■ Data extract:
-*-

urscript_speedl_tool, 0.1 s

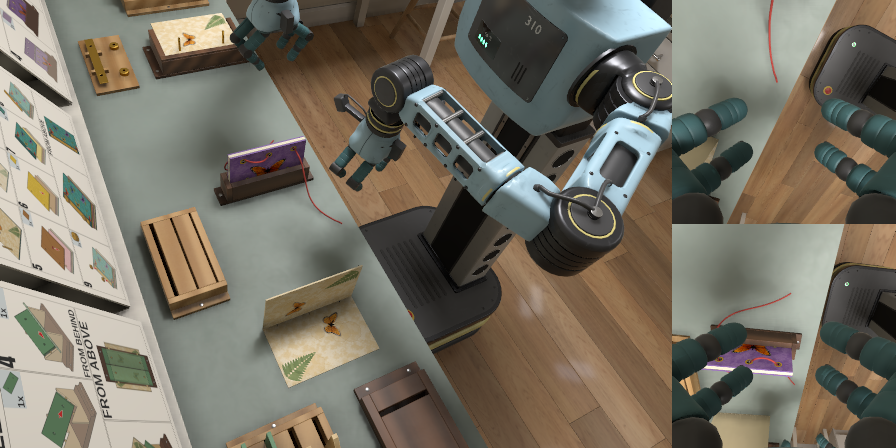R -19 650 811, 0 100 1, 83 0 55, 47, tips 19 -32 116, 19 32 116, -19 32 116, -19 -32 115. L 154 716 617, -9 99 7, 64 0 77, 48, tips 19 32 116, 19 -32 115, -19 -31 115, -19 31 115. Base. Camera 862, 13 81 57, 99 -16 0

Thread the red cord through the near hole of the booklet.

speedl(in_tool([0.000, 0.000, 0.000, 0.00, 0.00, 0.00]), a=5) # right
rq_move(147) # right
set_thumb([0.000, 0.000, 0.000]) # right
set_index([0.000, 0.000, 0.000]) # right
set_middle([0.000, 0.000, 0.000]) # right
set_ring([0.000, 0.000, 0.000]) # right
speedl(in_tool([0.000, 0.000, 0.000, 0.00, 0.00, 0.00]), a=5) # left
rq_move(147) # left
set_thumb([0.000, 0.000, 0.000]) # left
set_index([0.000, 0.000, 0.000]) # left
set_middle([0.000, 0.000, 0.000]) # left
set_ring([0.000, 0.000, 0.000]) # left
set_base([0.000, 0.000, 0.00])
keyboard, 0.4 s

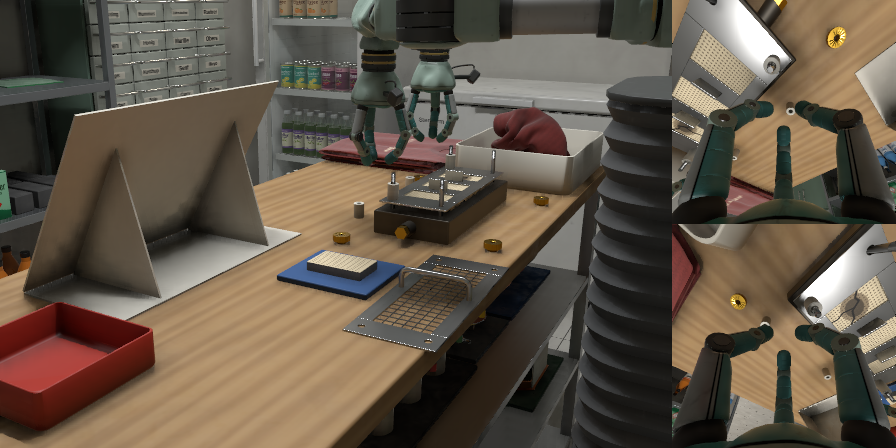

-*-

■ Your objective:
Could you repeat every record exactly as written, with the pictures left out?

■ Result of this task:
urscript_speedl_tool, 0.1 s

R -19 650 811, 0 100 1, 83 0 55, 47, tips 19 -32 116, 19 32 116, -19 32 116, -19 -32 115. L 154 716 617, -9 99 7, 64 0 77, 48, tips 19 32 116, 19 -32 115, -19 -31 115, -19 31 115. Base. Camera 862, 13 81 57, 99 -16 0

Thread the red cord through the near hole of the booklet.

speedl(in_tool([0.000, 0.000, 0.000, 0.00, 0.00, 0.00]), a=5) # right
rq_move(147) # right
set_thumb([0.000, 0.000, 0.000]) # right
set_index([0.000, 0.000, 0.000]) # right
set_middle([0.000, 0.000, 0.000]) # right
set_ring([0.000, 0.000, 0.000]) # right
speedl(in_tool([0.000, 0.000, 0.000, 0.00, 0.00, 0.00]), a=5) # left
rq_move(147) # left
set_thumb([0.000, 0.000, 0.000]) # left
set_index([0.000, 0.000, 0.000]) # left
set_middle([0.000, 0.000, 0.000]) # left
set_ring([0.000, 0.000, 0.000]) # left
set_base([0.000, 0.000, 0.00])
keyboard, 0.4 s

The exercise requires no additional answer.